MERRILL LYNCH CAPITULATES
On July 27, Merrill announces that it is selling a cache of mortgage-related CDOs, with a face value of $30.6 billion, for $6.7 billion. The move comes the same day the investment bank announces an $8.5 billion share offering to shore up its capital levels (it has raised $30 billion since December), and 11 days after reporting a $4.65 billion quarterly loss.

It's not exactly a sweetheart deal-Merrill lends vulture investor Lone Star Funds 75 percent of the purchase price and will write-off another $4.4 billion on its third quarter financials-for a sale that nets about 22 cents on the dollar. Even so, Wall Street cheers the sale, because it establishes a benchmark for banks perplexed by mark-to-market accounting issues. "You need capitulation-banks rapidly identifying and charging off problem assets," Fitzsimmons of Sandler O'Neill says. "Twenty-two cents looks awful, but now there's a number out there that could provide some kind of basis for other banks going forward."

THE UPSHOT
The balance-sheet cleansing begins. These bad mortgages aren't going to begin performing and recoup their value. The sooner banks admit this and rid themselves of this junk, the sooner the financial recovery can get underway.
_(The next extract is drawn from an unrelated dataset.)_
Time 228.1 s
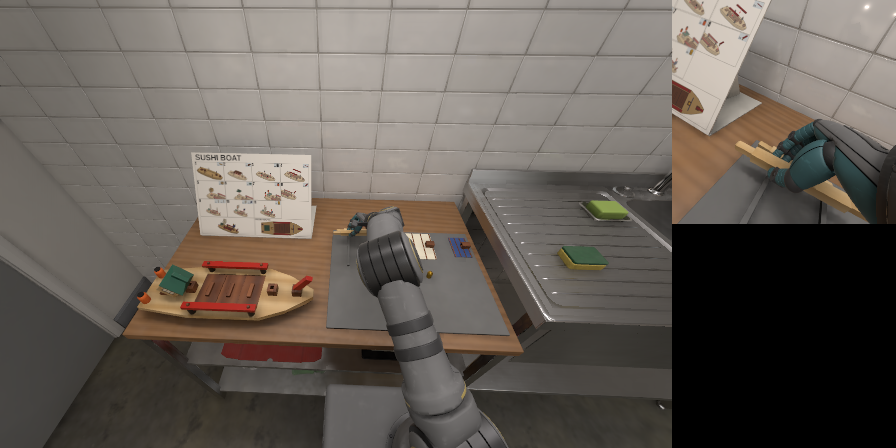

Are we done yet? While some bankers-Jim Wells at SunTrust, for instance-report seeing small signs of improving credit quality, most agree that more pain is to come. In recent months, the crisis has spread to commercial real estate, home equity, credit cards and even prime mortgages, which JPMorgan Chase CEO Jamie Dimon told analysts in his July conference call "looks terrible. ...Our current expectation is...[prime mortgage] losses could triple from here." Such pessimism was confirmed by Freddie Mac CEO Richard Syron, who in August declared "neither we nor anyone else can predict when the national housing market will stop falling." Nouriel Roubini, a respected New York University economist who has accurately predicted much of the crisis, has warned that fixing the banking system could require a total taxpayer bailout of some $2 trillion.

It's all a tremendous embarrassment for an industry that only two years ago appeared to be sailing. In the end, it will be up to the banks to fix themselves. And as analyst Nancy Bush noted in a recent report, there's been little discussion of how operating models might be adapted to what she terms "the new realities of banking" laid bare by the real estate collapse. The question is, when will institutions be able to get out of crisis-management mode and begin to play offense? The sooner, the better.